Terraforming and infrastructure management is a common concern for all fleet managers that use a bin packed data plane deployment topology. A shared service would ensure consistency and reliability with data plane cluster fleet management and scaling.

The high-level idea for the API is to achieve:

  • Policy endpoint that allows API users to define the structure of their managed service dataplane cluster (e.g. what should be included in terraforming - addons, resources etc)
  • Capacity Pool endpoint which allows API users to likely define some restrictions around their capacity pool. Minimum, maximum clusters etc

These are rough ideas above about how this might work. As spikes are completed, this Epic should become more concrete.

User Narrative

Joe, a development lead from ProductA has been tasked with turning it into a managed service, running on a managed OpenShift offering. Joe knows that this new managed service will colocate separate customers service instances on the same managed OpenShift cluster.

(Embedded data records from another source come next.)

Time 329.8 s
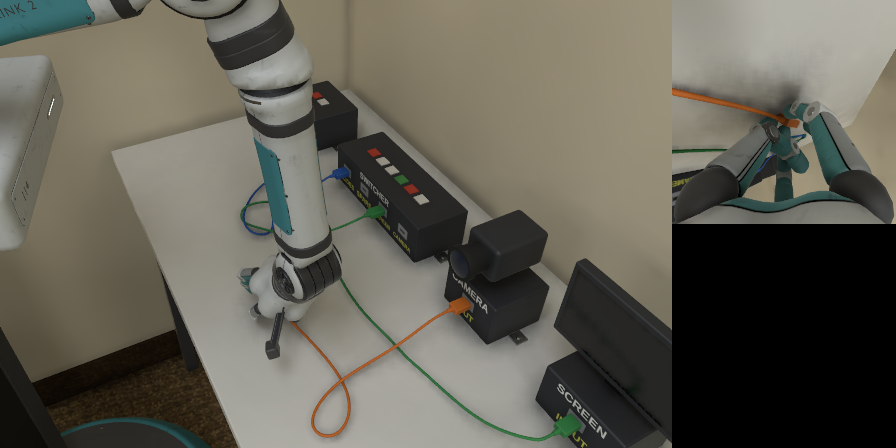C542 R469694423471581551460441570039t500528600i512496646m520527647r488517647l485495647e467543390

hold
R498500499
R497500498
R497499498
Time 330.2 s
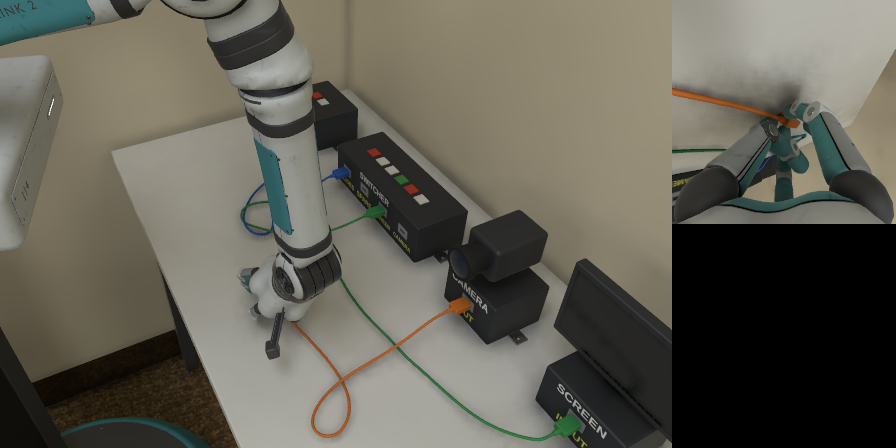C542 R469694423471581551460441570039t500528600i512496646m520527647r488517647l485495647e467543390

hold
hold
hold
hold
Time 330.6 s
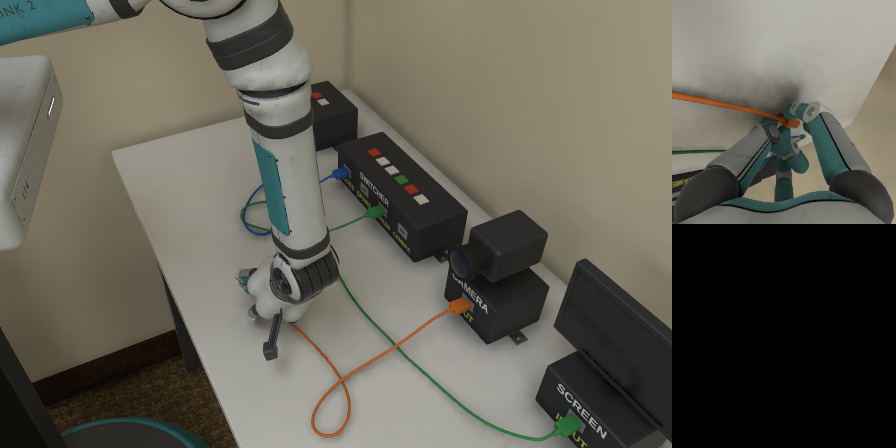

Joe hears about the Infrastructure fleet manager, which suits this bin packed deployment topology perfectly. Joe creates a blueprint for his managed service and instantiates a fleet of clusters created using his blueprint in a specific cloud provider and region.

Job Stories

  • As a SaaS developer, I want to define the blueprint for my SaaSs data plane cluster, so the data plane fleet can be created in a consistent and reliable way.
  • As a Saas developer, I would prefer the blueprint to be cloud provider agnostic, so that I only have to define one blueprint for my data plane.
  • As a Saas developer, I want to define machinepools and node sizes within my blueprint, so that I can provision services on different node sizes.
  • As a SaaS developer, I want an observability stack and my custom observability resources included in each data plane cluster, so that the service instances can be managed by an SRE team.
  • As a SaaS developer, I want the ability to create a pool of my SaaSs data plane clusters from a defined blueprints version, so that I can start provisioning service instances
  • As a SaaS developer, I want the ability to update the blueprint for my SaaSs data plane cluster with versioning, so that I can update the blueprint used for cluster pools independently.
  • As a SaaS developer, I want to retrieve the clusters from my SaaSs data plane cluster pools, so that I can choose where to provision service instances.
  • When a given data plane cluster's available compute resources have fallen below a threshold, I want the number of nodes scaled in the cluster, so I can continue to provision service instances.
  • When a given data plane cluster has reached my defined maximum capacity, I want a new data plane cluster added to the cluster pool, so I can continue to provision service instances.

Analysis

(links to analysis docs containing architecture design work, requirements gathering, etc)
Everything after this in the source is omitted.